La música era la que lo despojaba de su mutismo interior y se encerraba en la habitación para escuchar radio o siendo más grande un tocadiscos que compró a escondidas. La muerte de la abuela, lo puso más cerrado. Cada vez hablaba menos y los padres, comenzaron a ignorarlo por no comprenderlo.
Una mañana conoció a una alumna de literatura inglesa, que lo dejó perplejo. Su corazón latía cuando se cruzaba en los pasillos de la facultad. Era una joven muy bella. Simpática y siempre estaba rodeada por otras chicas y jóvenes con los que hablaban de arte. Él, desde lejos, la observaba dejando su imaginación volar.
Estaba enamorado. Nunca podría acercarse a ella. Era su secreto más doloroso y hermoso.
A través de su curiosidad innata, logró saber el número de teléfono de ella. Conoció su nombre: Mónica Raffo. Supo que tenía veinte años y que vivía en un paquete barrio de la zona más encantadora de la ciudad. Ella manejaba una motoneta y siempre vestía un Jean con blusas de colores claros. El cabello, larguísimo, le coronaba la espalda hasta más debajo de las nalgas. Muchas veces lo tenía enroscado en una especie de pirámide sobre la cabeza, atravesada por un lápiz de grafito.
Nunca se acercó para hablarle y permanentemente evitaba pasar a su lado. Pero… un día de tormenta, tomó el teléfono y sin decir su nombre la llamó y hablaron un largo tiempo. Supo que le gustaba la música de jazz, hacer viajes cortos a lugares inhóspitos, amaba la literatura inglesa y a Shakespeare, al que buscaba asistir cuando daban una de sus obras en el teatro de la ciudad o ciudades vecinas. Cuando colgó, ella no sabía quién le había hablado, tan entusiasmada estaba de encontrar un joven que supiera tanto de sus gustos. No tuvo miedo.
Ingenua, esperaba sus llamadas. Él, con su persistente orden, todos los jueves a las ocho en punto le hacía un llamado. Y hablaban como viejos conocidos. Nunca se habían visto… eso creía Mónica. Pasaron los meses y él, le dijo que se iba a tomar un trabajo en otra ciudad y que le escribiría. Así lo hizo. Largas cartas donde hablaban de mil cosas. Ella un día le pidió una cita. Él, le dio un extenso motivo por lo cual no podía momentáneamente verla. Muchas veces estaban sentados en distintas filas y butacas del teatro, pero nunca se acercaba para que lo conociera. Ella, supo que había comenzado un romance inédito.
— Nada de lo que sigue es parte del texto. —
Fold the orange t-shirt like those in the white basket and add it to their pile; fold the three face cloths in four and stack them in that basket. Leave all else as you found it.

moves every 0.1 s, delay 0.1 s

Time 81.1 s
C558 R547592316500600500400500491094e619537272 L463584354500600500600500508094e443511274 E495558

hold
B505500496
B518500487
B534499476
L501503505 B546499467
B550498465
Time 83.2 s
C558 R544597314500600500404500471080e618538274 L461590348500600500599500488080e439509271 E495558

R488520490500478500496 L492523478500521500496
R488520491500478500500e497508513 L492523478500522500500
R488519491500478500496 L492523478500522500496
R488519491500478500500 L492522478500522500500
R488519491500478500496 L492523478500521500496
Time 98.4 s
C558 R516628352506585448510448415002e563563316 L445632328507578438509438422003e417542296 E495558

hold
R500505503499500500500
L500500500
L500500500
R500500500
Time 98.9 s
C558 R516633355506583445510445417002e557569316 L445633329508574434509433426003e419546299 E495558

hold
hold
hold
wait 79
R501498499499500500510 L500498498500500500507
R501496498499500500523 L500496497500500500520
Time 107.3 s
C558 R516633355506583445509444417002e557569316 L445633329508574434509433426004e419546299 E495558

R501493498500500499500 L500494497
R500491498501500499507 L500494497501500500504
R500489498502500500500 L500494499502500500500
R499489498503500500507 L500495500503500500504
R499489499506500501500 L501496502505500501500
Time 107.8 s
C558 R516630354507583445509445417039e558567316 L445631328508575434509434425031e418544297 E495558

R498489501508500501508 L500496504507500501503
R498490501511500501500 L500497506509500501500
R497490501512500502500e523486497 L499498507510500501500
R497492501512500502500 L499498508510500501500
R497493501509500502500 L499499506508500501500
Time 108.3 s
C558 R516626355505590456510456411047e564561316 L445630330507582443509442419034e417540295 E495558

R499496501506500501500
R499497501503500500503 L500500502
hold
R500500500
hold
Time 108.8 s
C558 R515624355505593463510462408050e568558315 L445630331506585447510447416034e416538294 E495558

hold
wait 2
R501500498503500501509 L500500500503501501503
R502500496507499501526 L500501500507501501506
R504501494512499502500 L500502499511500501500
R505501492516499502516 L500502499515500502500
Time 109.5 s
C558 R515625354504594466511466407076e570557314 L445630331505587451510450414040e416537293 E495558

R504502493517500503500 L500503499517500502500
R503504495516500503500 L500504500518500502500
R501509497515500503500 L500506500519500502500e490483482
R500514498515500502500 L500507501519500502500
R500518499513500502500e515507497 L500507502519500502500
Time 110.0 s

Lo amaba. Su corazón esperaba con ansiedad sus llamados o cartas.
Pasaron cinco años. El nombramiento como gerente socio de la empresa le aseguró un lugar en la sociedad en donde los que antes lo molestaban con sus burlas; hoy le debían obedecer en las obras. Para Mónica su amado se llamaba Alfredo. En realidad se llamaba Eudoro García. Y salía en los diarios con ese nombre, ella nunca podía suponer quién era en realidad ese misterioso enamorado que no había visto nunca.
Una amiga le presentó a un abogado simpático y charlatán que pronto la encaró con flores y besos robados. Ella extrañaba a su ignoto amante. Y aceptó salir con Lisandro Aguirre, y Eudoro los vio y se desató en ira. Corrió hasta donde la pudo alcanzar.
Llegó hasta la casa de Mónica que regresó sin saber su destino. De frente con un cuchillo le clavó en el corazón; surgiendo la sangre como un enorme crisantemo bermejo. Con el fuego que arrasó con furia, el cuerpo crepitó la sangre, laca tórrida en un crimen de pasión, venganza y odio. Ella cayó murmurando el nombre de su adorado Alfredo.